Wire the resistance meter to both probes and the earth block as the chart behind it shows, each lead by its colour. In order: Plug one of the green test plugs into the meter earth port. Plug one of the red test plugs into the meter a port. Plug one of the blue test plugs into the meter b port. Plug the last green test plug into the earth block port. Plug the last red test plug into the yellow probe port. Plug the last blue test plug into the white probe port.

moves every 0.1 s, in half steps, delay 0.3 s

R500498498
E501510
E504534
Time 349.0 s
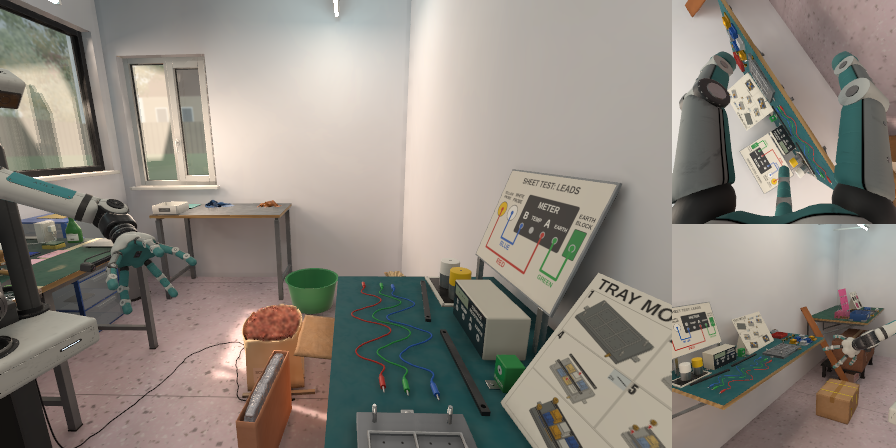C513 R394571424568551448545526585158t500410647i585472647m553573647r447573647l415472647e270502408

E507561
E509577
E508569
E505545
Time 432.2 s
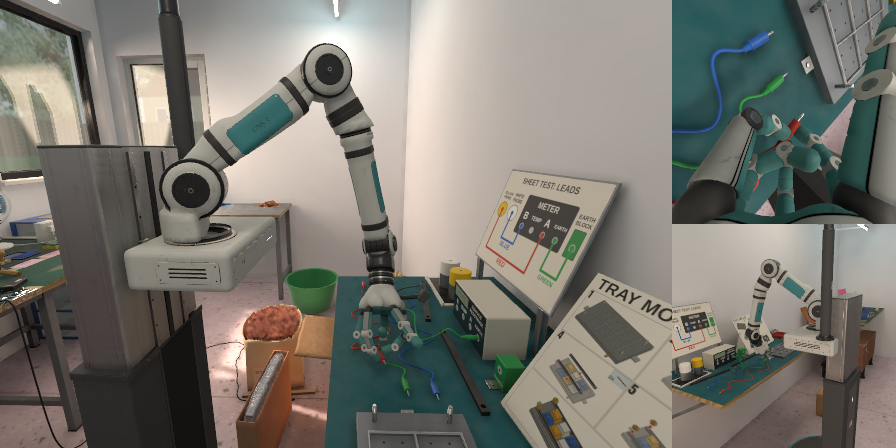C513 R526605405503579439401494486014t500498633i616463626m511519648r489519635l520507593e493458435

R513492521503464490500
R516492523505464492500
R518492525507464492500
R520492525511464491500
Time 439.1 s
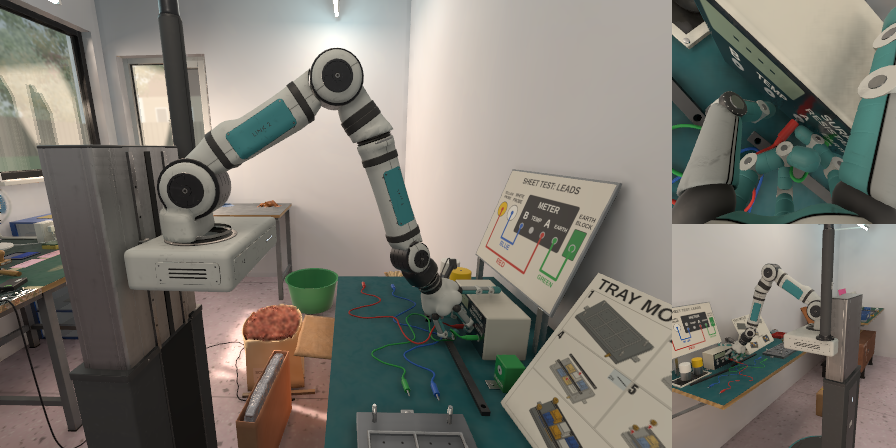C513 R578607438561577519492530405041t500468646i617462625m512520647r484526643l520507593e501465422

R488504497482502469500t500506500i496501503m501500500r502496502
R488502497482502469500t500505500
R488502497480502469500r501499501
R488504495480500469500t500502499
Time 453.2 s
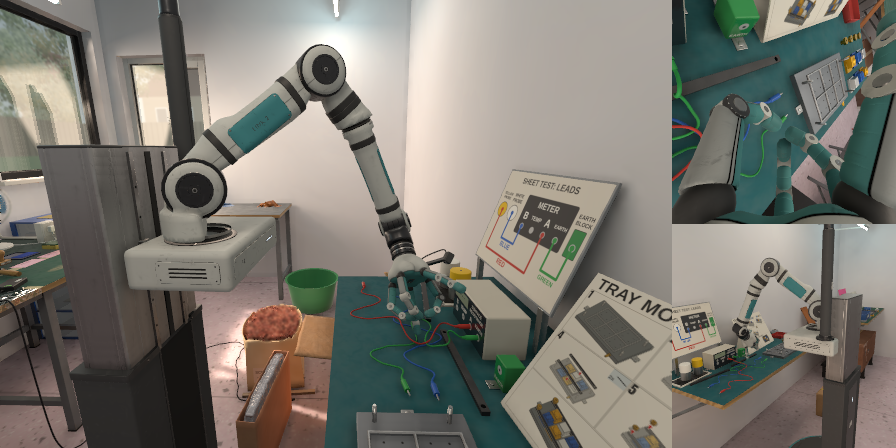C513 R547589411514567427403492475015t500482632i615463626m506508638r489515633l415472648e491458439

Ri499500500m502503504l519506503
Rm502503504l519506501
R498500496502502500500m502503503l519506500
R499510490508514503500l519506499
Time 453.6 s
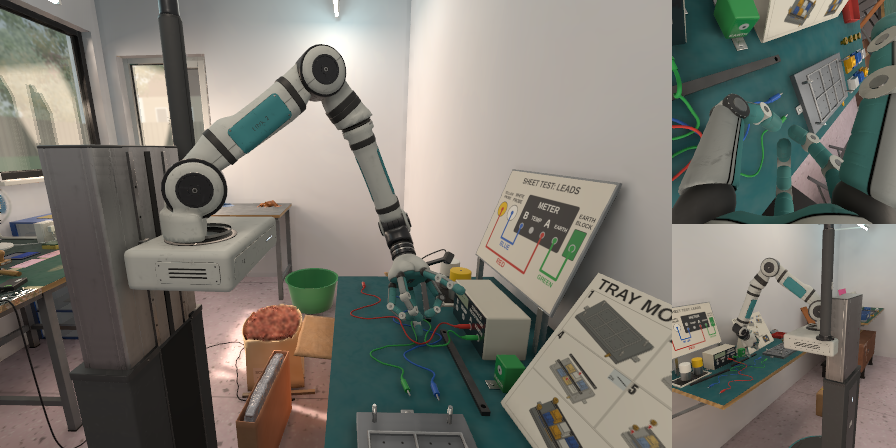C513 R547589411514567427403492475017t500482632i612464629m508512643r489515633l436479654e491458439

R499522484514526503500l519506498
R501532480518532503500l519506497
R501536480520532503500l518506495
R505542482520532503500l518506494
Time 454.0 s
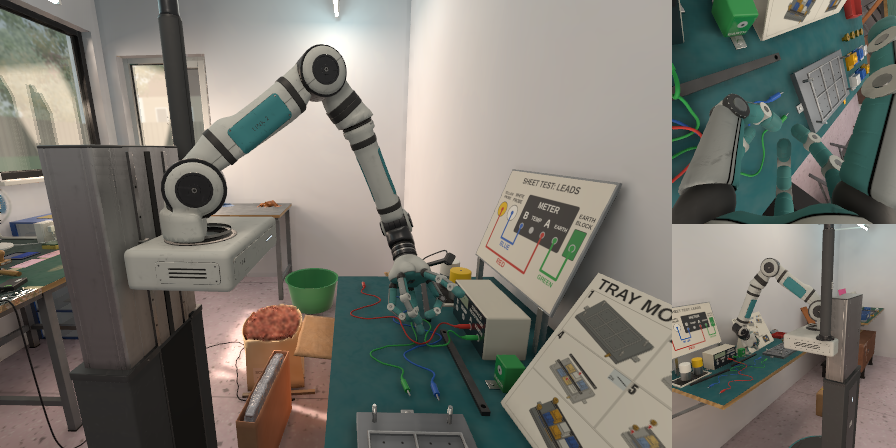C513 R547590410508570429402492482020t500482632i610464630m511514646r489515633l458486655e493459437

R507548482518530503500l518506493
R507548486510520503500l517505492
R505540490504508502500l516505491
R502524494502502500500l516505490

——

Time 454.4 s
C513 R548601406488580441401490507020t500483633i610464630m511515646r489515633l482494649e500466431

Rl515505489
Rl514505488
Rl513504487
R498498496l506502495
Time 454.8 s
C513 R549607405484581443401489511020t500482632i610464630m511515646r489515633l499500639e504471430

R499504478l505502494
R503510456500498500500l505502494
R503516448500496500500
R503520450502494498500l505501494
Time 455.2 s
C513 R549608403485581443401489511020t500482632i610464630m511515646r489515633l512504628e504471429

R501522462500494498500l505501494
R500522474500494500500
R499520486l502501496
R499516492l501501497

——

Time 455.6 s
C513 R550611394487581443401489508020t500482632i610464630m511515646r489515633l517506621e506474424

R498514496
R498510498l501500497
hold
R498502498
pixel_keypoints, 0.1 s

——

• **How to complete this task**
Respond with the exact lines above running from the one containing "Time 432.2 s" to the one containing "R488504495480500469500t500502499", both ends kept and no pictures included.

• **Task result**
Time 432.2 s
C513 R526605405503579439401494486014t500498633i616463626m511519648r489519635l520507593e493458435

R513492521503464490500
R516492523505464492500
R518492525507464492500
R520492525511464491500
Time 439.1 s
C513 R578607438561577519492530405041t500468646i617462625m512520647r484526643l520507593e501465422

R488504497482502469500t500506500i496501503m501500500r502496502
R488502497482502469500t500505500
R488502497480502469500r501499501
R488504495480500469500t500502499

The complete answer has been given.